欧州食品安全機関(EFSA)は、CRISPR-CAS育種技術の使用に関して追加のEU規則は必要ないと考えています。これにより、EFSAは植物のDNA改変に関する現在のGM審査基準がCRISPR-CASにも十分であると判断した欧州司法裁判所の先の見解に従うことになります。
先週発表されたこの新たなEFSAの植物育種におけるCRISPR-CASに関する意見により、この技術の完全承認が大きく近づきました。欧州委員会はこのEFSAの見解を要請していました。今年初めには、CRISPR技術を実行するための「はさみ」を発明した2名の科学者がノーベル化学賞を受賞しています。
この育種法では、新しい(別の)DNAを追加することなく、DNAの欠陥や有害部分を「切り取る」ことができます。これにより、支持者によると「新しい自然が創られる」という反対者の主張は払拭されるといいます。
この技術は化学や医薬品開発ではすでに応用されていますが、EU内の食品供給チェーンでの使用はまだ認められていません。専門家は現在の安全審査で十分だと結論付けており、ゲノム編集による追加の危険はないとしています。
反対派にとっては、遺伝子編集は依然として論争の多い技術であり、人の健康や環境への大きな懸念があります。欧州議会はこれまでに、現在のEFSA審査基準は現行の化学的育種や作物保護には不十分であり、新しいDNA技術に対してはなおさらだと表明しています。
「この新しい意見により、EFSAは事態を曖昧にしているだけだ。彼らが主張するのとは異なり、遺伝子編集は従来の育種とは異なる新たな危険をもたらす」とルクセンブルクの欧州議会議員ティリー・メッツ(緑の党)は警告しました。
オランダのヨハン・ファン・デル・オースト教授(ワーヘニンゲン大学・研究所)は以前、CRISPR-Casに対する抵抗に理解を示していません。『農業は増え続ける世界の人口を養うためにこの技術が必要だ』と最近、農業専門誌『Nieuwe Oogst』に語っています。
『この議論では、遺伝子編集の膨大な利益に対する関心が非常に不足している。すべてを自然に委ねれば、正しい突然変異を待つのに数百万年かかるかもしれず、私たちにはその時間がないのだ』と述べました。
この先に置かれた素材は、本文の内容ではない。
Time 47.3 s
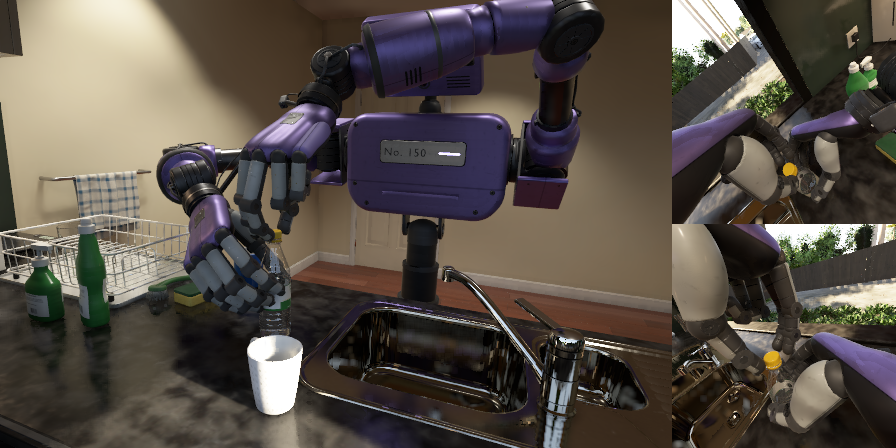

また、ワーヘニンゲン大学理事長のルイーズ・フレスコも、DNAはさみ技術に関するEU規則の緩和を訴えています。「ノーベル賞はEUに対してCRISPR-Casの規制を緩和し、欧州グリーンディールや飢餓対策に貢献する品種を迅速に市場に投入できるよう促すべきである。これにより欧州は社会的責任を果たし、持続可能な未来を目指していることを示す」とフレスコはEU政治家に訴えました。